Added: pypy/dist/pypy/rlib/rStringIO.py
==============================================================================
--- (empty file)
+++ pypy/dist/pypy/rlib/rStringIO.py Mon Apr 14 15:16:44 2008
@@ -0,0 +1,164 @@
+
+PIECES = 80
+BIGPIECES = 32
+
+AT_END = -1
+
+
+class RStringIO(object):
+ """RPython-level StringIO object.
+ The fastest path through this code is for the case of a bunch of write()
+ followed by getvalue(). For at most PIECES write()s and one getvalue(),
+ there is one copy of the data done, as if ''.join() was used.
+ """
+ _mixin_ = True # for interp_stringio.py
+
+ def __init__(self):
+ # The real content is the join of the following data:
+ # * the list of characters self.bigbuffer;
+ # * each of the strings in self.strings.
+ #
+ # Invariants:
+ # * self.numbigstrings <= self.numstrings;
+ # * all strings in self.strings[self.numstrings:PIECES] are empty.
+ #
+ self.strings = [''] * PIECES
+ self.numstrings = 0
+ self.numbigstrings = 0
+ self.bigbuffer = []
+ self.pos = AT_END
+
+ def getvalue(self):
+ """If self.strings contains more than 1 string, join all the
+ strings together. Return the final single string."""

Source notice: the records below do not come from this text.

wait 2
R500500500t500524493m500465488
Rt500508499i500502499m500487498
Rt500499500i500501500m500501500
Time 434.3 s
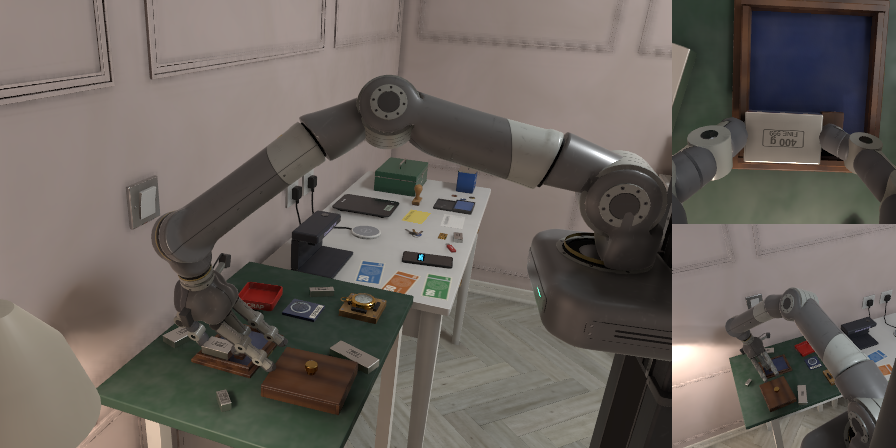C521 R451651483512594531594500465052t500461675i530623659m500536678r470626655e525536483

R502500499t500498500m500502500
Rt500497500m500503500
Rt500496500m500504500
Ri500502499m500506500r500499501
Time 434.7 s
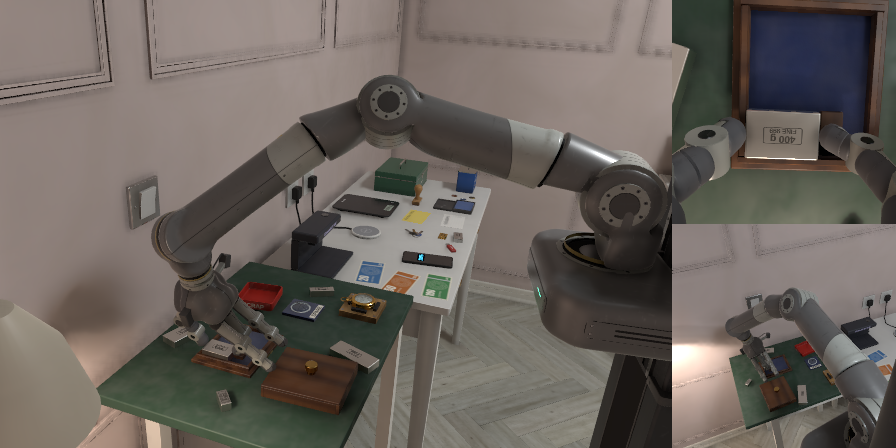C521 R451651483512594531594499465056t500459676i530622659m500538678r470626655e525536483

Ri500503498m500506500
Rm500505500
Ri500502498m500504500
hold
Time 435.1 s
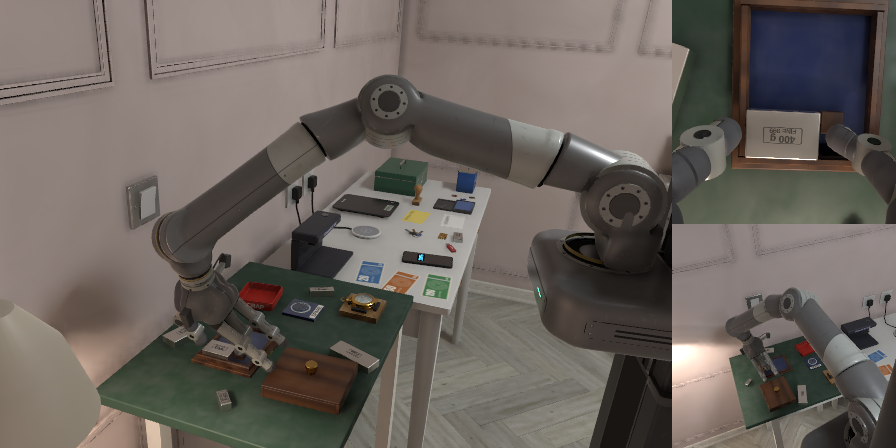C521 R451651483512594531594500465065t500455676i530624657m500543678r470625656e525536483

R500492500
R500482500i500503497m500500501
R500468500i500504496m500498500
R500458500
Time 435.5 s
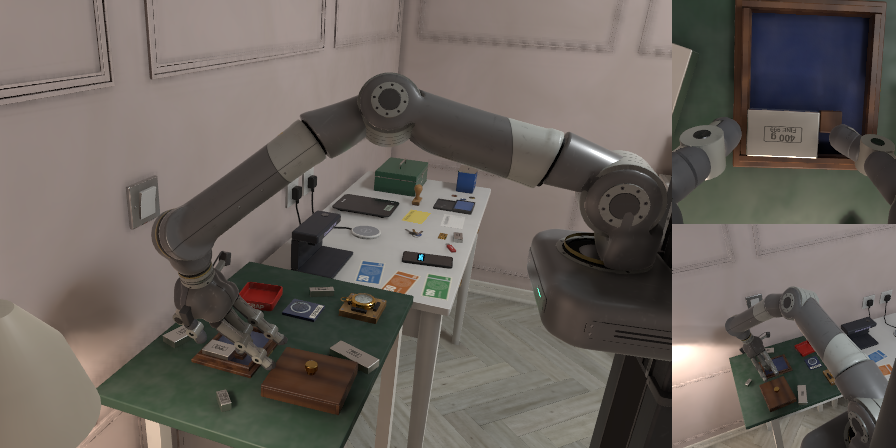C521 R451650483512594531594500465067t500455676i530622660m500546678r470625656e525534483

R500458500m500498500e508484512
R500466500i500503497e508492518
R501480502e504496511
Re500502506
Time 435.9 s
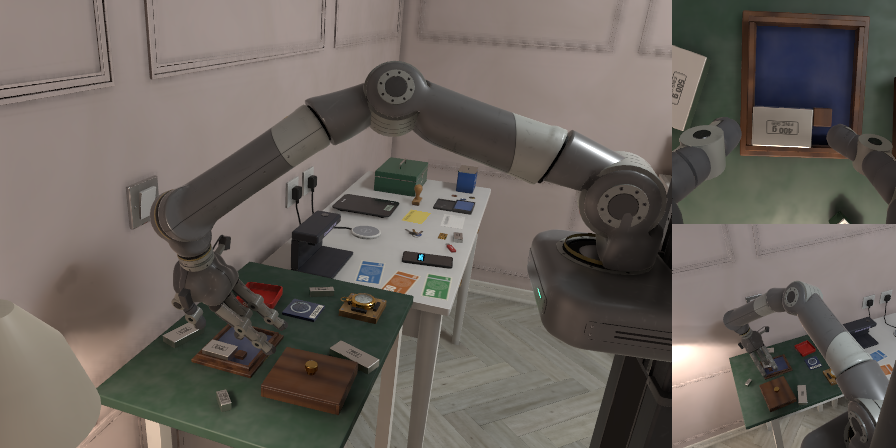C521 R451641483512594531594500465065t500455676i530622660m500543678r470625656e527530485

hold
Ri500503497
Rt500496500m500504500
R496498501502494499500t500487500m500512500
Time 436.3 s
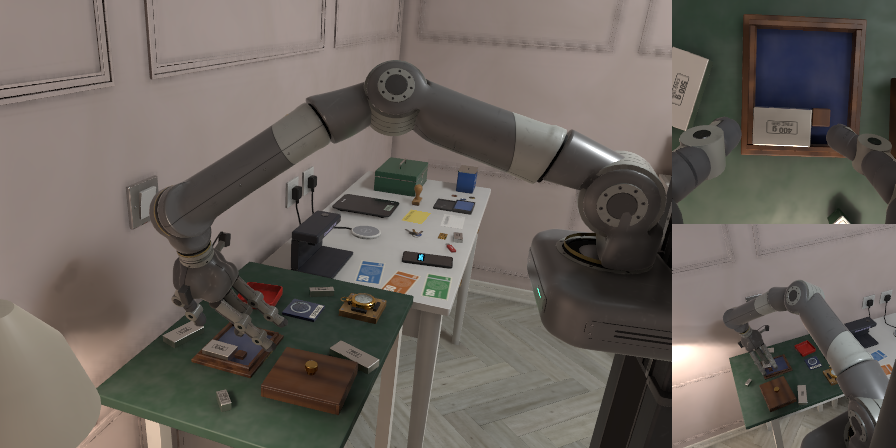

+ if len(self.bigbuffer) > 0:
+ self.copy_into_bigbuffer()
+ return ''.join(self.bigbuffer)
+ if self.numstrings > 1:
+ result = self.strings[0] = ''.join(self.strings)
+ self.numstrings = 1
+ self.numbigstrings = 1
+ else:
+ result = self.strings[0]
+ return result
+
+ def getsize(self):
+ result = len(self.bigbuffer)
+ for i in range(0, self.numstrings):
+ result += len(self.strings[i])
+ return result
+
+ def copy_into_bigbuffer(self):
+ """Copy all the data into the list of characters self.bigbuffer."""

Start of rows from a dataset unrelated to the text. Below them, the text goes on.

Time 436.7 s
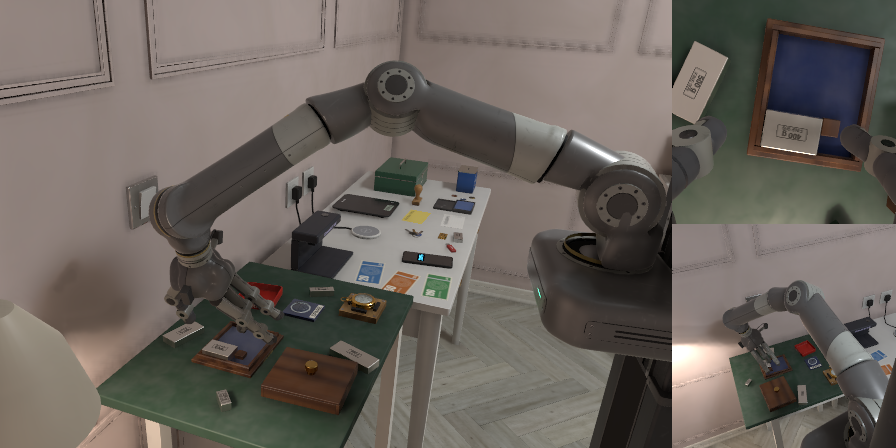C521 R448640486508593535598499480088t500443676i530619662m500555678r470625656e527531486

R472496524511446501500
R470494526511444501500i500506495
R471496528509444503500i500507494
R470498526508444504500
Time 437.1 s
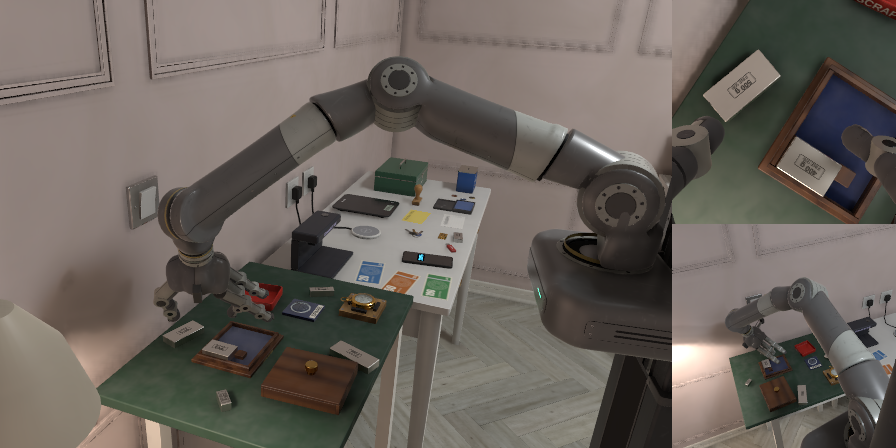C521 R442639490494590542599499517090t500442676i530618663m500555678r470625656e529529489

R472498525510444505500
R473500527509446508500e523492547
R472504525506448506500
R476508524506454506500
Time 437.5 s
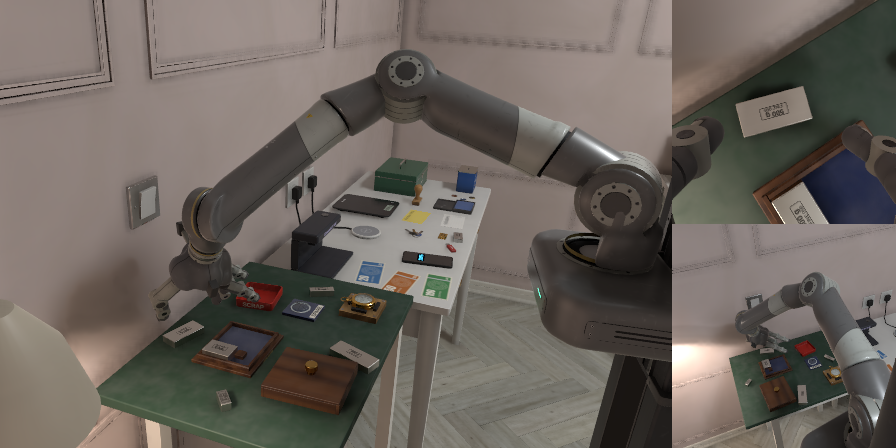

+ for i in range(0, self.numstrings):
+ self.bigbuffer += self.strings[i]
+ self.strings[i] = ''
+ self.numstrings = 0
+ self.numbigstrings = 0
+
+ def reduce(self):
+ """Reduce the number of (non-empty) strings in self.strings."""
+ # When self.pos == AT_END, the calls to write(str) accumulate
+ # the strings in self.strings until all PIECES slots are filled.

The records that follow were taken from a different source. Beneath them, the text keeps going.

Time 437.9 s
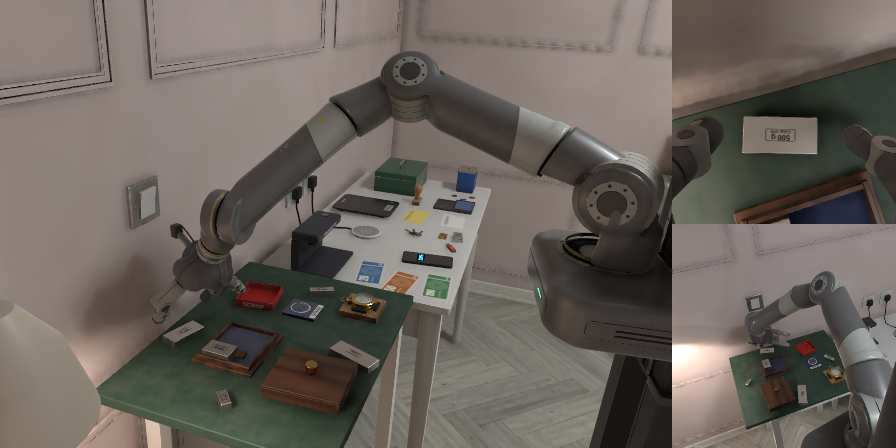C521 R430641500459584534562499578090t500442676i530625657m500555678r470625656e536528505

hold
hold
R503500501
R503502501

+ # Then the reduce() method joins all the strings and put the
+ # result back into self.strings[0]. The next time all the slots
+ # are filled, we only join self.strings[1:] and put the result
+ # in self.strings[1]; and so on. The purpose of this is that
+ # the string resulting from a join is expected to be big, so the
+ # next join operation should only join the newly added strings.
+ # When we have done this BIGPIECES times, the next join collects
+ # all strings again into self.strings[0] and we start from
+ # scratch.
+ limit = self.numbigstrings
+ self.strings[limit] = ''.join(self.strings[limit:])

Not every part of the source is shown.